Ich meine: Da kreuchen abstruse Kreaturen durch eine vermeintlich doch normale Kleinstadt, auf deren Straßen aber Leichen liegen – und das ist alles erst der Anfang. Die Bemerkung, dass da „irgendwas nicht zu stimmen scheint“, ist mir in der heutigen Zeit einfach zu wenig, um eine Figur auf glaubwürdige Art in einem solchen Albtraum zu verorten.
Abgesehen davon kann es passieren, dass sich James mit Eddie über eine Leiche unterhält, die er in meinem Spiel noch gar nicht gesehen hatte. Das ist nicht allzu ärgerlich, trotzdem hätte ich mir an dieser Stelle eine Variation im Text oder eine besser geführte Reihenfolge direkt davor stattfindender Ereignisse gewünscht.
Im Gegensatz dazu gefielen mir die Rätsel, von denen einige zumindest im Wesentlichen natürlich vertraut, andere aber auch neu waren. Vieles dreht sich dabei um das Verstehen kleiner Hinweise und in einem Fall hatte das gar etwas Lyrisches an sich, ohne irgendwie verkopft zu sein.
Interessant finde ich dabei, dass man die Schwierigkeit der Rätsel vor Beginn des Ausflugs nach Silent Hill ebenso in drei Stufen wählen kann wie unabhängig davon auch die der Kämpfe. Um mit der Vorschau halbwegs flott voranzukommen, hatte ich mich jeweils für die jeweils reguläre, mittlere Einstellung entschieden, und beide als sehr anständige, aber auch machbare Herausforderungen empfunden.
Vorbildlich ist nicht zuletzt, dass man das Spiel über zahlreiche Einstellungen an verschiedene Vorlieben anpassen darf, und dass man auf PlayStation 5 die Wahl zwischen einem Qualitäts- und einem Performance-Modus hat. Für mich kam nur Letzterer infrage, auch wenn manche Spiegelungen in einigen der Pfützen dadurch recht krümelig und unruhig wirkten. Abgesehen davon kann man die Farbgebung auf „90’s“ stellen, um das Bild in Anlehnung an das Original in ein auffallendes Grau zu tauchen.
Die Zukunft kann kommen
Bloober Team hatte im Vorfeld mal gesagt, dass die Spieler mit dieser Neuauflage sehr zufrieden sein dürfen, nachdem die letzten Spiele des Studios nur eingeschränkt zu begeistern wussten, und ich habe Lead Producer Maciej Glomb deshalb nach dem Anspielen gefragt, woraus die Entwickler dieses Selbstvertrauen ziehen. Seine Antwort: Es liege daran, dass sich Bloober sowohl technisch als auch inhaltlich ständig weiterentwickelt hat, um mit Silent Hill 2 schließlich ein Spiel zu erstellen, das quasi alle Bausteine dessen enthält, was guter Horror dieser Bauart nötig hat.

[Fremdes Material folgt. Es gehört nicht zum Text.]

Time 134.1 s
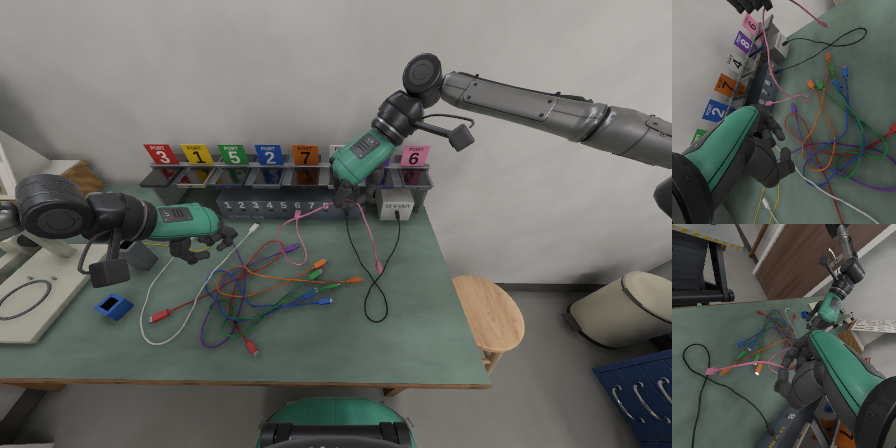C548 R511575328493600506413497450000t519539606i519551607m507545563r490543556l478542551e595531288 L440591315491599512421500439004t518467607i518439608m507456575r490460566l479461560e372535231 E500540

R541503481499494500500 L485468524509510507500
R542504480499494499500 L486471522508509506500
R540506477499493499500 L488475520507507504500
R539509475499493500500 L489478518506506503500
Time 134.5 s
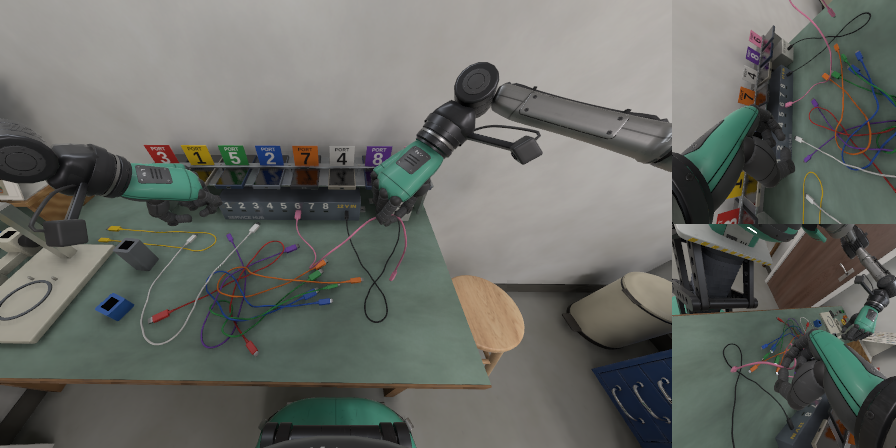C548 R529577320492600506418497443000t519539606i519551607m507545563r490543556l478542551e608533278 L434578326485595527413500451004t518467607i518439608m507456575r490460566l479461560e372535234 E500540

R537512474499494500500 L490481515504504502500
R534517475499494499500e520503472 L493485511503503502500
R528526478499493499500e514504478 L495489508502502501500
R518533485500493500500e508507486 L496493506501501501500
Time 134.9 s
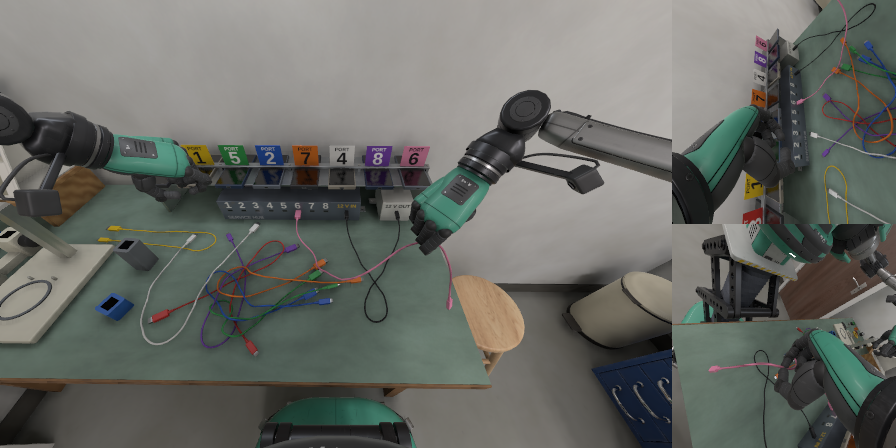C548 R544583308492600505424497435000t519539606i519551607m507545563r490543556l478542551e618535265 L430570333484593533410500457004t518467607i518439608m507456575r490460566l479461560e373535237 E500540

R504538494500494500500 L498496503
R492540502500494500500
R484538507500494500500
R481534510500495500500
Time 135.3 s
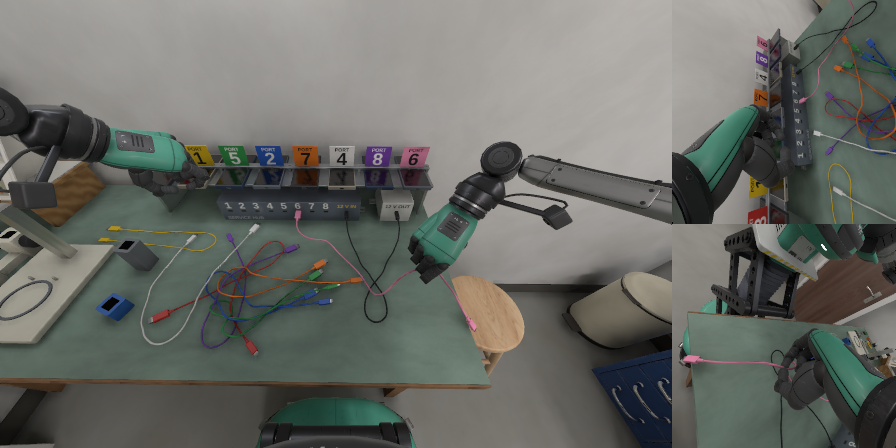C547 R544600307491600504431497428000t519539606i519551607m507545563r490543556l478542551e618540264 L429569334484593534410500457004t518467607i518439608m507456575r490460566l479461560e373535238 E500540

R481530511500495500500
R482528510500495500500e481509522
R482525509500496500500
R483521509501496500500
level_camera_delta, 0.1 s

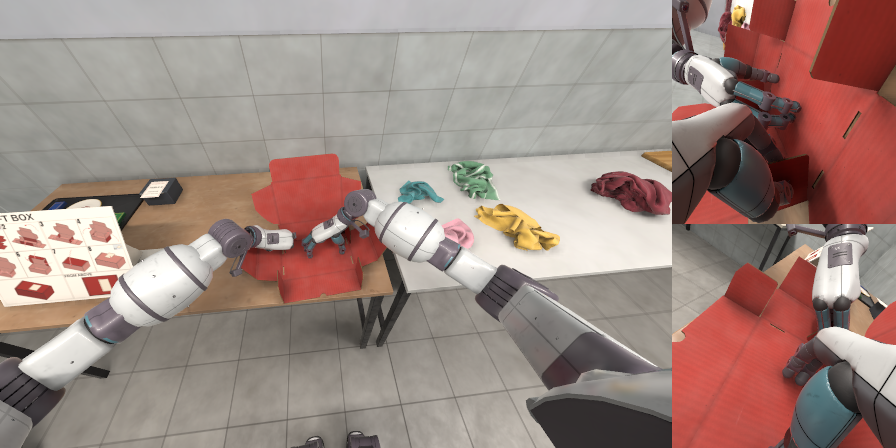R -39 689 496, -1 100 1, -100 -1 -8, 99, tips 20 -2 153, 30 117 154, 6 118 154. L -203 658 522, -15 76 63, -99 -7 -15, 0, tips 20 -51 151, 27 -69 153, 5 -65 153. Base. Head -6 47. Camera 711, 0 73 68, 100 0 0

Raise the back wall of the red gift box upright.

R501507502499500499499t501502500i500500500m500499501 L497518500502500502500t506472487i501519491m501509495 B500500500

Und wenn ich auf den Einstieg, auf diese ersten vier Stunden zurückblicke, dann ist das Vertrauen in seine Neuauflage absolut berechtigt. Denn sowohl grafisch als auch akustisch erwartet euch ausgesprochen stimmungsvoller Grusel, während das nach wie vor vertraute Erkunden der finsteren Kulissen so erweitert wurde, dass es auch dank des modernen Kampfsystems fesselnd ist, noch tiefer darin einzutauchen – um zum Schluss übrigens nicht nur den bekannten Ausgang der Geschichte, sondern auch ganz neue zu erleben. Ich freue mich jedenfalls sehr auch auf den Rest dieses neuen alten Silent Hill 2! Denn nach dem, was ich bis jetzt gesehen habe, hätte ich nichts dagegen, neben dem Original auch dieses Remake lange in Erinnerung zu behalten.